Apple’s Magic Trackpad is Real, Still No Evidence of Bigfoot
Posted 07/27/2010 at 6:01am
| by J.R. Bookwalter

Remember the recent leaks showing some kind of trackpad device that Apple appeared ready to release? It’s real and it’s here, and it’s the Magic Trackpad. Sadly, Bigfoot remains as elusive as ever, but we can’t have everything, can we?
The Apple Store has been down for several hours on Tuesday morning, and now that it’s back we have a few goodies to reveal. On the new front is the Magic Trackpad, first revealed in leaked photos weeks ago. Priced at $69, Apple claims that it’s the largest Multi-Touch trackpad ever, asking “Why should notebooks have all the fun?”

“Desktop users, your time has come,” the Magic Trackpad product page proclaims seductively. “The new Magic Trackpad is the first Multi-Touch trackpad designed to work with your Mac desktop computer. It uses the same Multi-Touch technology you love on the MacBook Pro. And it supports a full set of gestures, giving you a whole new way to control and interact with what’s on your screen. Swiping through pages online feels just like flipping through pages in a book or magazine. And inertial scrolling makes moving up and down a page more natural than ever. Magic Trackpad connects to your Mac via Bluetooth wireless technology. Use it in place of a mouse or in conjunction with one on any Mac computer -- even a notebook.”

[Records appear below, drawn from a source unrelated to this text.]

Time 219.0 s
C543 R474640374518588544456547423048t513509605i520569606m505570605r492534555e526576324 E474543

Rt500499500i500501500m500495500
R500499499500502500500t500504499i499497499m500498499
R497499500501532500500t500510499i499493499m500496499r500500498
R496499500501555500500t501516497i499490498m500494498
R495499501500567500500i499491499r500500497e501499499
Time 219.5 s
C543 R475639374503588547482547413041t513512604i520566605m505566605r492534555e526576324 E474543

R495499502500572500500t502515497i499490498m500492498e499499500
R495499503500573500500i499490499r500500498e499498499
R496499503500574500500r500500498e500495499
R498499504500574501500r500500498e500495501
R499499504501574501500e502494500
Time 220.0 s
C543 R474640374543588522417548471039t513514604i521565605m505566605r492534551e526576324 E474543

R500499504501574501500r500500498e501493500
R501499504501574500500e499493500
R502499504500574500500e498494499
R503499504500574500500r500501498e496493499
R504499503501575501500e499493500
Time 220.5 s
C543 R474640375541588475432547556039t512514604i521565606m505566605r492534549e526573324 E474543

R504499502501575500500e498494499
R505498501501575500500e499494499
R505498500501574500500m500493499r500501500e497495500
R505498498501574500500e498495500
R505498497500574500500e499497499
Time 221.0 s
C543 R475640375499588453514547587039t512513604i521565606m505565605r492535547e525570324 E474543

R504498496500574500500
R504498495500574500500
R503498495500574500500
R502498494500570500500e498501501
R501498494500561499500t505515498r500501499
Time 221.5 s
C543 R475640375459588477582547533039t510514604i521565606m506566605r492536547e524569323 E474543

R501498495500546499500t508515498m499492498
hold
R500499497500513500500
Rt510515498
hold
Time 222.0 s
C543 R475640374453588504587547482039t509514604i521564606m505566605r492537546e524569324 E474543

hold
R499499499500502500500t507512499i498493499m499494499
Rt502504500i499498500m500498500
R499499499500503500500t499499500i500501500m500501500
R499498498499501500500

Magic Trackpad gestures include Click, Scroll, Swipe and Rotate, including two-finger scrolling, pinching to zoom, rotating with your fingertips, three-finger swiping and activating Exposé or switching between applications with four fingers.
In a first for Apple, the Magic Trackpad uses high-performance AA NiMH batteries and the company is offering the Apple Battery Charger as “a more environmentally friendly way to go wireless.” Unlike many chargers that keep pulling juice after the batteries have charged, Apple’s Battery Charger “automatically reduces the amount of power it needs” when they’re done charging to avoid energy waste.
Magic Trackpad is $69 and available now to ship within 24 hours as of this writing; it requires a Bluetooth-enabled Mac computer (desktop or laptop) with Mac OS X Snow Leopard 10.6.4 and “latest software update,” which we presume means that a Software Update is coming shortly to make this thing work with our existing systems.
We don’t know about you, but we’ve been waiting for something like this from Apple for a long time! Oh happy day!